Lottapianos · 07/10/2015 15:50

I honestly don't understand why people have children at weddings at all. But then, I don't get the 'joining of two families' aspect either which people often quote as the reason why children should be involved. Personally, all that gives me the heaves, but that opinion is heavily influenced by both me and my DP having pretty ghastly family situations Smile

HPsauciness · 07/10/2015 15:51

I don't 'get' bridesmaids either really. I didn't have any, but did dress with one close friend, who then went to the wedding as herself. I didn't do formal speeches, photos, favours or any of that either, although the dress/setting was all fairly conventional.

I don't think it matters either way, I just don't love seeing grown women squashed (as they often are) into unflattering frocks, but if it matters to you to have them match, or have sentimental reasons why you need a posse on your big day, it's fairly harmless.

Elledouble · 07/10/2015 15:52

I had three, and wouldn't have any at all should I marry again! Having been married already feels quite freeing, like I won't have to have anything I don't want (like I did first time round...)

I've been a bridesmaid three times (twice as a child and once as an adult) and am thoroughly glad that I almost certainly won't be again.

Runningupthathill82 · 07/10/2015 15:57

YANBU OP. I think it's bonkers, like most wedding traditions.
Hence why I didn't have any bridesmaids (and no, I wasn't "given away" and didn't have a wedding car/flowers/sit down meal/first dance either).

Ifiwasabadger · 07/10/2015 16:00

YANBU am totally with you on this.

DonkeysDontRideBicycles · 07/10/2015 16:17

YANBU thought so for years but it is something I have kept quiet about.

squoosh · 07/10/2015 16:45

I think it's bonkers, like most wedding traditions.
Hence why I didn't have any bridesmaids (and no, I wasn't "given away" and didn't have a wedding car/flowers/sit down meal/first dance either).

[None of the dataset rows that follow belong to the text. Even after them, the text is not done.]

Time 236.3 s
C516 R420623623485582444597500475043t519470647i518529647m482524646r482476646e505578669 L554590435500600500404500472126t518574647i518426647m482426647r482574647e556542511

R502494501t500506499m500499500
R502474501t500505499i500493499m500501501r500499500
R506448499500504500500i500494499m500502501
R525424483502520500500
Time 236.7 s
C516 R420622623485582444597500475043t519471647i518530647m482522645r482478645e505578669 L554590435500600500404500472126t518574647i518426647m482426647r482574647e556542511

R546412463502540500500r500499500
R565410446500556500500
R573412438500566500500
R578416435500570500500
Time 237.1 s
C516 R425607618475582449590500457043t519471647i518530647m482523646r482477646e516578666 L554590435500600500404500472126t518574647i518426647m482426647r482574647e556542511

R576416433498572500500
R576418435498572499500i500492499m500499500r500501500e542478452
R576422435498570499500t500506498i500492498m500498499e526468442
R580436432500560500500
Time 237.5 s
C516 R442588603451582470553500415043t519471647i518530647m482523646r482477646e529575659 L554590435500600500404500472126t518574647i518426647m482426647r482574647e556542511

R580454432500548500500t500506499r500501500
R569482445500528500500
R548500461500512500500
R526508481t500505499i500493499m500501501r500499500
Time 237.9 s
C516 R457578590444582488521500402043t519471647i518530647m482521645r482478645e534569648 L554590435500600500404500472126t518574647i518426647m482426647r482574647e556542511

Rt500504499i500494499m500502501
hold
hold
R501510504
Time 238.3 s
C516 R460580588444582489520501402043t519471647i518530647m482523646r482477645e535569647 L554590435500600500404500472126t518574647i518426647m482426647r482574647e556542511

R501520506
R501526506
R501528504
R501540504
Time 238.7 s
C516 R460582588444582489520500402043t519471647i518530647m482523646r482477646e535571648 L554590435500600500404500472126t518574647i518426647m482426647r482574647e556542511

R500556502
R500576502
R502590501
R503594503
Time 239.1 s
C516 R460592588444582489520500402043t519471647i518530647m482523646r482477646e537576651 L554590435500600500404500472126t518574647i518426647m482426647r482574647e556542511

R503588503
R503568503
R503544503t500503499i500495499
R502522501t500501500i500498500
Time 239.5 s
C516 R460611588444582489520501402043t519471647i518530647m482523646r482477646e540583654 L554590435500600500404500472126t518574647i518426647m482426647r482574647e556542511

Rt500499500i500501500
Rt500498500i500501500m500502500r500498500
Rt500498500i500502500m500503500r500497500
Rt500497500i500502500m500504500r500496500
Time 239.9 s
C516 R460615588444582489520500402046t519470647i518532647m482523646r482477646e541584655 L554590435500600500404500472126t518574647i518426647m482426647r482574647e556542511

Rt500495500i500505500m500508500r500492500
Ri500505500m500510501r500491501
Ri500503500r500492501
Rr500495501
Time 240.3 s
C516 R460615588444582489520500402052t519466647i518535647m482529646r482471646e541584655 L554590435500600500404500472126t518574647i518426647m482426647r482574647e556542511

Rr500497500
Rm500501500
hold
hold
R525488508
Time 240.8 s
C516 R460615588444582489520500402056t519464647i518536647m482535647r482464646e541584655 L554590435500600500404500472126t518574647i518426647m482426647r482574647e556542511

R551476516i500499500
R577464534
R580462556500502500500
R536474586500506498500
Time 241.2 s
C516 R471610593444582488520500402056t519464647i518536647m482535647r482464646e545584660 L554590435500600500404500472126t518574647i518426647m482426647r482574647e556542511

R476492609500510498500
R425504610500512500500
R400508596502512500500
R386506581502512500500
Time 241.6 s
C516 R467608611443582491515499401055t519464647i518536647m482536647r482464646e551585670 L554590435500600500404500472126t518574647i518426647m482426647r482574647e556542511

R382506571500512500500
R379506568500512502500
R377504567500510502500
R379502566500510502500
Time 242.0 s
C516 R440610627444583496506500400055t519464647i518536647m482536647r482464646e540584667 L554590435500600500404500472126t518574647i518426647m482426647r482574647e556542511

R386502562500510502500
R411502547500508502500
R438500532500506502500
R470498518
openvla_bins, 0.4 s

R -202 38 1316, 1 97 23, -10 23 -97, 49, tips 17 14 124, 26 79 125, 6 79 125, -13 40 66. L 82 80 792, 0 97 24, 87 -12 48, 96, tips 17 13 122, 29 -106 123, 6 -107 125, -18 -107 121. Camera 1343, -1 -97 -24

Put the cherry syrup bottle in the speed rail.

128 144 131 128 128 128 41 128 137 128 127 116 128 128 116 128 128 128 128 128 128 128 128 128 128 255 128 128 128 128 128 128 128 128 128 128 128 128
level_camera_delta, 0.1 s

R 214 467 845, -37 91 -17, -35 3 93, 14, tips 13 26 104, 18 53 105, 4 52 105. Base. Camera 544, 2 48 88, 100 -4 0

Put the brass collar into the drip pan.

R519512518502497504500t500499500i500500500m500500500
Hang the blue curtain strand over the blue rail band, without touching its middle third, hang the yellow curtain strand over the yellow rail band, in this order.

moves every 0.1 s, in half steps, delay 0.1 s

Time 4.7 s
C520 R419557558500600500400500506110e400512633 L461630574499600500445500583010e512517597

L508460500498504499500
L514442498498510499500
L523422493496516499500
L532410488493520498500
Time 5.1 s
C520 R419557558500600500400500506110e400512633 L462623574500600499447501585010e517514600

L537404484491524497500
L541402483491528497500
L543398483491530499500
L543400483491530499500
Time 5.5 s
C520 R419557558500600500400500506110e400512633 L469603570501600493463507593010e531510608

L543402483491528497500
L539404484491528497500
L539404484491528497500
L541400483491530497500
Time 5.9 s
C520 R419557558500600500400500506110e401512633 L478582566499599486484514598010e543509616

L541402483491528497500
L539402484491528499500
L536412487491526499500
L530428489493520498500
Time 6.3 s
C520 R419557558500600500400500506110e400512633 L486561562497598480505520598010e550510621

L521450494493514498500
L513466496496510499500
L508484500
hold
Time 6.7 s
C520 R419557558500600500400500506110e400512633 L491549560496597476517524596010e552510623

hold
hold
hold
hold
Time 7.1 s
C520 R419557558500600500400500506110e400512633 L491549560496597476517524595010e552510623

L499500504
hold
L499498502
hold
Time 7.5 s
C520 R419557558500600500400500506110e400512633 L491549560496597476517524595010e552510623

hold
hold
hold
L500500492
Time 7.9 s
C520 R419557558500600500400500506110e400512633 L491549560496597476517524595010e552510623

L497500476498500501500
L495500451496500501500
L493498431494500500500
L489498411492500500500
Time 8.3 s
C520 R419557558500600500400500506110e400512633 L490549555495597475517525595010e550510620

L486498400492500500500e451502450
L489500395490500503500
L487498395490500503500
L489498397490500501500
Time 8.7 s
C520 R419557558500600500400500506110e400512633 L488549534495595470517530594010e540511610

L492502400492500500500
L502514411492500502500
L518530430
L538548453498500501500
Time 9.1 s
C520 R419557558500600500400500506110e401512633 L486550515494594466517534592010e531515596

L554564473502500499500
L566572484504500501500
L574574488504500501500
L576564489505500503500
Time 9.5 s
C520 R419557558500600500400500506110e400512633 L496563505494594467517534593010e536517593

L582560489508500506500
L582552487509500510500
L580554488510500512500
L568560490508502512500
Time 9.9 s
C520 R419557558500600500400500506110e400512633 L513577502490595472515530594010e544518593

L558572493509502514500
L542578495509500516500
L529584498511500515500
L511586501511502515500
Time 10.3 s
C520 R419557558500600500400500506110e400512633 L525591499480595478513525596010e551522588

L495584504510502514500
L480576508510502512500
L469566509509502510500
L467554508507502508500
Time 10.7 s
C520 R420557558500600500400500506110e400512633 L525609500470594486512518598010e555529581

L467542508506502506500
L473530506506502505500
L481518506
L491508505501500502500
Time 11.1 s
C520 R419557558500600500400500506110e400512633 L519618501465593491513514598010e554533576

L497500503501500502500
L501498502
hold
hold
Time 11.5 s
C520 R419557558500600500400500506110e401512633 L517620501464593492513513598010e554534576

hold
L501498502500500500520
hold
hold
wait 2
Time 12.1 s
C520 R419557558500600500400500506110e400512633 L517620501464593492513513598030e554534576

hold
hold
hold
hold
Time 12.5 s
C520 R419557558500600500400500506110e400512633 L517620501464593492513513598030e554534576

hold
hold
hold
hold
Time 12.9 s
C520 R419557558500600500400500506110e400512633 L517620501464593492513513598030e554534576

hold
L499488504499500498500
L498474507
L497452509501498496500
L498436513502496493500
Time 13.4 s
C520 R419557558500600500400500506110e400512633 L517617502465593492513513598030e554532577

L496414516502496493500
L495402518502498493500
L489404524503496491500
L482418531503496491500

But you had a wedding. So you did indulge in some 'bonkers' traditions.

Anotherusername1 · 07/10/2015 16:51

Nope I don't think it's silly. I had one adult bridesmaid and two little-ish ones (aged 9 and 11 at the time).

I was a bridesmaid when I was 15.

HaydeeofMonteCristo · 07/10/2015 17:05

Horses for courses I guess.

I agree that most wedding traditions are silly.

It's a bit mean to pick one that many people clearly have found value in and call it silly.

I personally didn't enjoy being an adult bridesmaid (kept tripping on dress for one thing!). Loved it as a child.

I didn't have adult bridesmaids because a. I didn't want to dress my friends, b. I didn't want to choose between friends and c. I wanted to give the older children a bit of the limelight.

But that was just me.

SevenSeconds · 07/10/2015 17:11

I loved being an adult bridesmaid for my two best friends and having the same two friends as my adult bridesmaids. I didn't have any child bridesmaids. So YABU.